Controlling Instincts 3: Qalam – The neuroscientific perspective

Since the 60’s, amazing discoveries in the study of the brain allowed us to get closer to understanding how the brain functions. It started with the concept of brain plasticity which proved that brain growth and development is a long life journey which debuct the misconception that brain stops growing at a certain age.

The next breakthrough was in the 90’s when it was discovered that the brain reached its full structural developmental of its basic set of synopsis around the age of 3 after which it loses half of its synopsis after that age. Still, with what is left, we develop the necessary intelligence to surpass all other species intelligent abilities.

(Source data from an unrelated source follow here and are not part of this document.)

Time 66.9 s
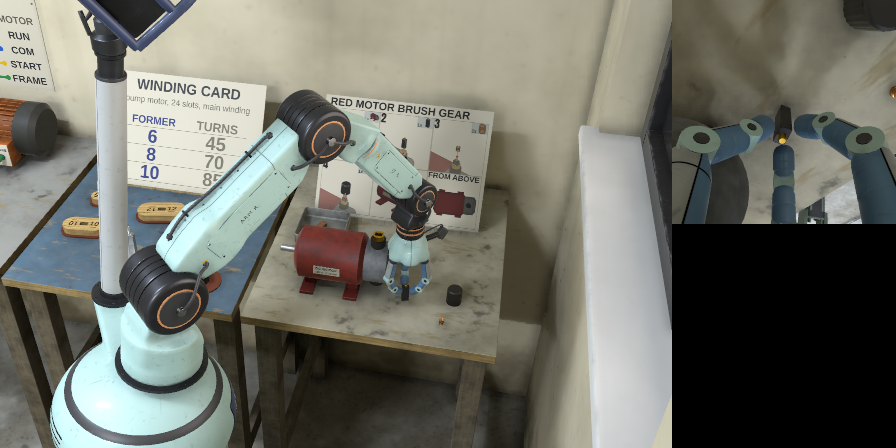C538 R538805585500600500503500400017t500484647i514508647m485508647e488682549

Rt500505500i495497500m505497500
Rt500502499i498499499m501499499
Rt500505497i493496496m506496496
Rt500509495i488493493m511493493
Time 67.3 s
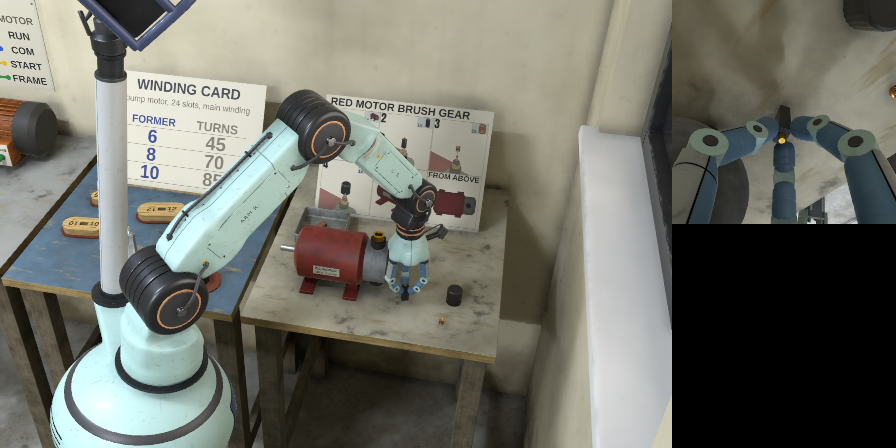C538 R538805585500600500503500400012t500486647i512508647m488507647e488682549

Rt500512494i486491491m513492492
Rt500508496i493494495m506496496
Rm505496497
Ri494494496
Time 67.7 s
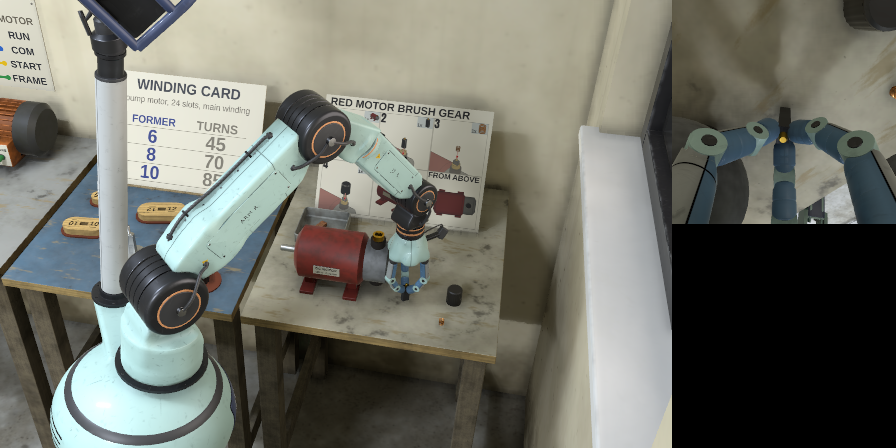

In the last decade or so, brain scanning allowed scientists to study how the brain work in real time that helped them to understand the impact of each sensory experience on brain activities.

These discoveries made the scientist understand when synapsis are formed and enhanced following each sensual and emotional experiences. There are some strong evidences that built-in curiosity basics synapses are activated early in the childhood that entice the children to discover the world around them to make sense of it. It starts simple then complex with a boast around the age of 5 during the “why” asking stage which all children go through. I believe this resembles the qalam we are discussing in this series.

It is worth noting that the study of the brain, neurosciences, and the discoveries of the DNA are still primitive and there are a lot of work required to prove this argument and identifying the DNA strand responsible for the qalam.

Related References

For simple read, check Popular Science. Special Edition, Your Brain. 2018. New York: Time Inc. Books.

Purves, D., et al. (2018). Neuroscience. International 6th Edition. Signature Oxford. ISBN-10: 160535841X; ISBN-13: 978-1605358413.